Trace gases including nitrogen dioxide (NO 2), nitrate radical (NO 3), ozone (O 3), and a suite of volatile organic compounds (VOCs) were measured within the New England coastal marine boundary layer on Appledore Island (AI), Maine, USA as part of the International Consortium for Atmospheric Research on Transport and Transformation (ICARTT) field campaign. These measurements, together with local meteorological records and published kinetic data were used to investigate nighttime NO 3 chemistry at AI during the period of 8-28 July 2004. Among the VOCs, isoprene, monoterpenes and dimethylsulfide (DMS) were the dominant NO 3 reactants; on average, DMS accounted for 51 ± 34% of the total reactivity. For three case studies, NO 3 mixing ratios were calculated from measured parameters with resultant uncertainties of ≤30%. Discrepancies with measured NO 3 appeared to result primarily from input parameter variability and exclusion of heterogeneous dinitrogen pentoxide (N 2 O 5) chemistry.
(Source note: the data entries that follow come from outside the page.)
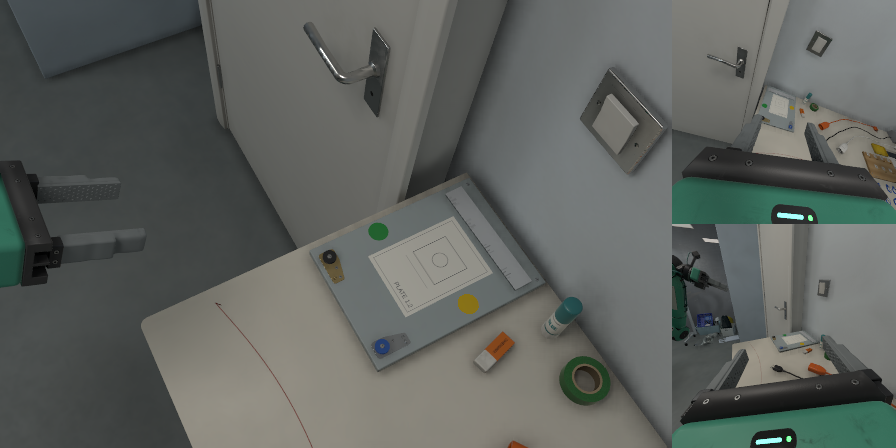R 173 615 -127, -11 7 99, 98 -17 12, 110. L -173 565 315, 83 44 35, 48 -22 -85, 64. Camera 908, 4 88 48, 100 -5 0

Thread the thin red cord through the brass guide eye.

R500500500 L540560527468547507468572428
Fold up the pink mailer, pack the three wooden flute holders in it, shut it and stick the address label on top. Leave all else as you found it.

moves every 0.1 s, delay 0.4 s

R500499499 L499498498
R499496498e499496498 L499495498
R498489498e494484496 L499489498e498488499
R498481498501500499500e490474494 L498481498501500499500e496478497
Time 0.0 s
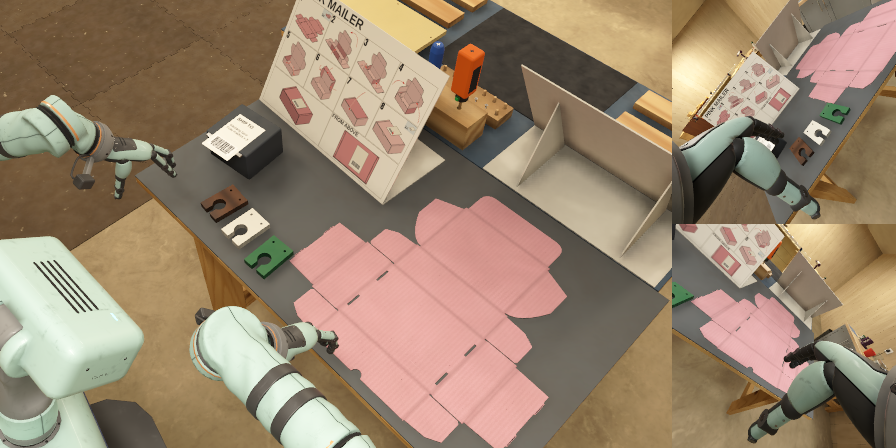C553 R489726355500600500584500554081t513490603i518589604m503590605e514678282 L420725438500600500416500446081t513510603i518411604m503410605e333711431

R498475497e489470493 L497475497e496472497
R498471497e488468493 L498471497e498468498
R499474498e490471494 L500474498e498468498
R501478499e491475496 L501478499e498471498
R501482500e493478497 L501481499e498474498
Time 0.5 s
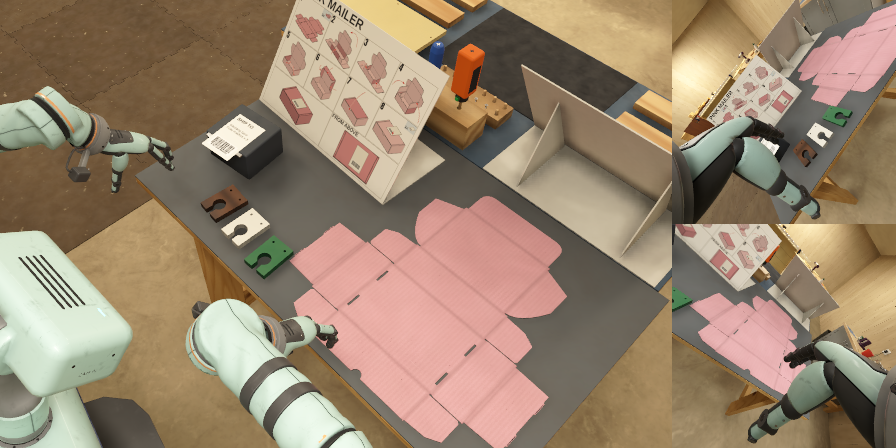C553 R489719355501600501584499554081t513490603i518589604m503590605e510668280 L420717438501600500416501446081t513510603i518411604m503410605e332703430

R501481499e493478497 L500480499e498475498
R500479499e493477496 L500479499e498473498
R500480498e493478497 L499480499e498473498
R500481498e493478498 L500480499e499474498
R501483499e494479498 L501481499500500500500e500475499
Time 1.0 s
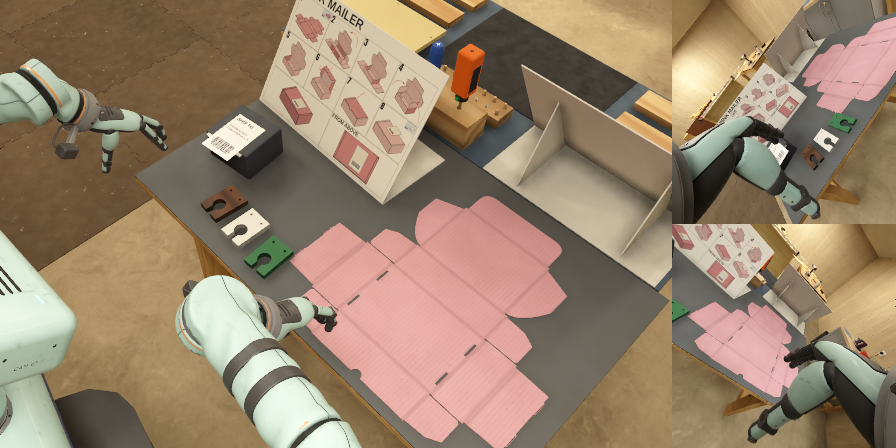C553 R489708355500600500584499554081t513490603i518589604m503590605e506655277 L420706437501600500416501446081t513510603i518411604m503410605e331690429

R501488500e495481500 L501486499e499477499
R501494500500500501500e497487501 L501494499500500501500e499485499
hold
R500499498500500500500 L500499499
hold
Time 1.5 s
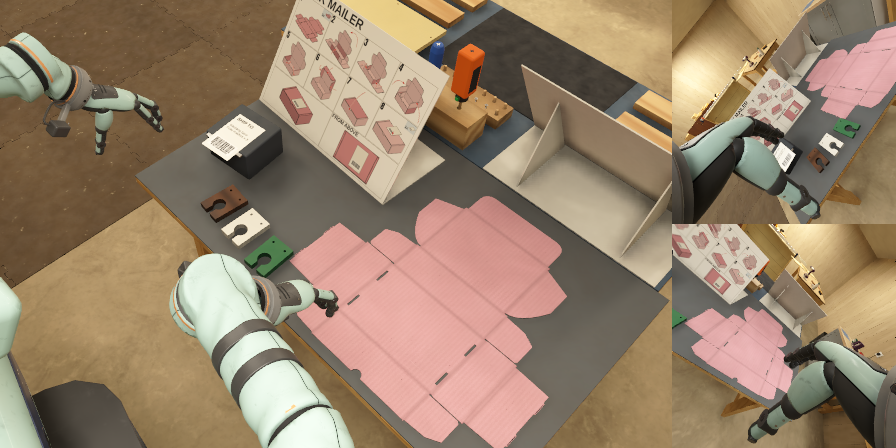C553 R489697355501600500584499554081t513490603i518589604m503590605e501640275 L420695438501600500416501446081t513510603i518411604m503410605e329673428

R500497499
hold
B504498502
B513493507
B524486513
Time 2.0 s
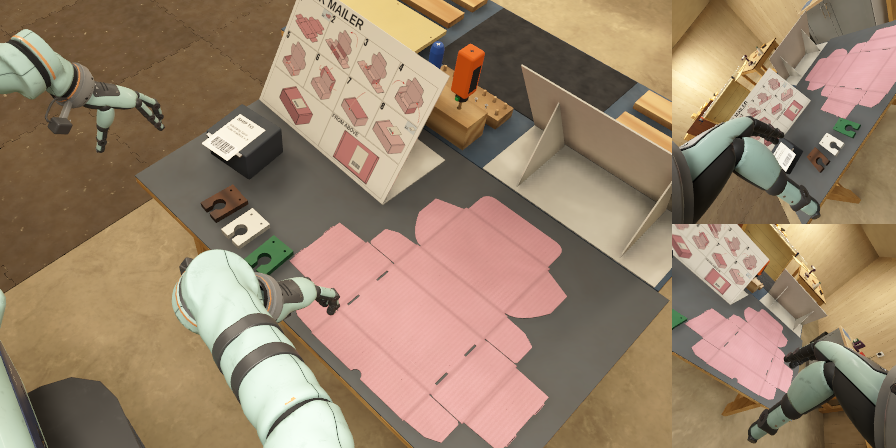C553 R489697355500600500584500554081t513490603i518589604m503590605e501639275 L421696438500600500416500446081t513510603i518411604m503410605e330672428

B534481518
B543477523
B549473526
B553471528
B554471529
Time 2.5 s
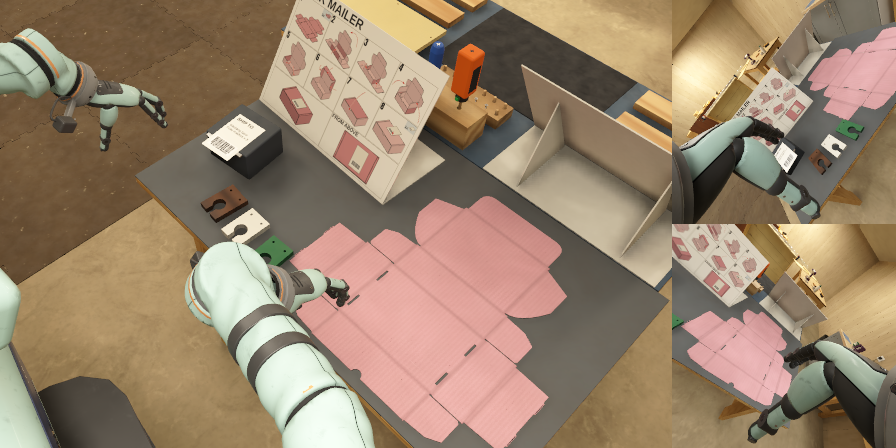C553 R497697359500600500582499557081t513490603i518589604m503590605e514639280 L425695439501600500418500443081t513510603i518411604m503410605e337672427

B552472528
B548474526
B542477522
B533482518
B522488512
We indirectly determined that nighttime NO 3 and NO x (=NO + NO 2) removal via N 2 O 5 chemistry (gas-phase + heterogeneous) was on average 51-54% and 63-66% of the total respectively. Our analysis suggested that the minimum average NO 3 and NO x removal via heterogeneous N 2 O 5 chemistry was ∼10% of the total. Reducing gas-phase N 2 O 5 reactivity in accord with Brown et al. (2006a) increased the importance of heterogeneous N 2 O 5 chemistry substantially. It is plausible that the latter pathway was often comparable to gas-phase removal of NO 3 and NO x. Overall, 24 h-averaged NO x removal was ∼11 ppbv, with nighttime chemical pathways contributing ∼50%. Copyright 2007 by the American Geophysical Union.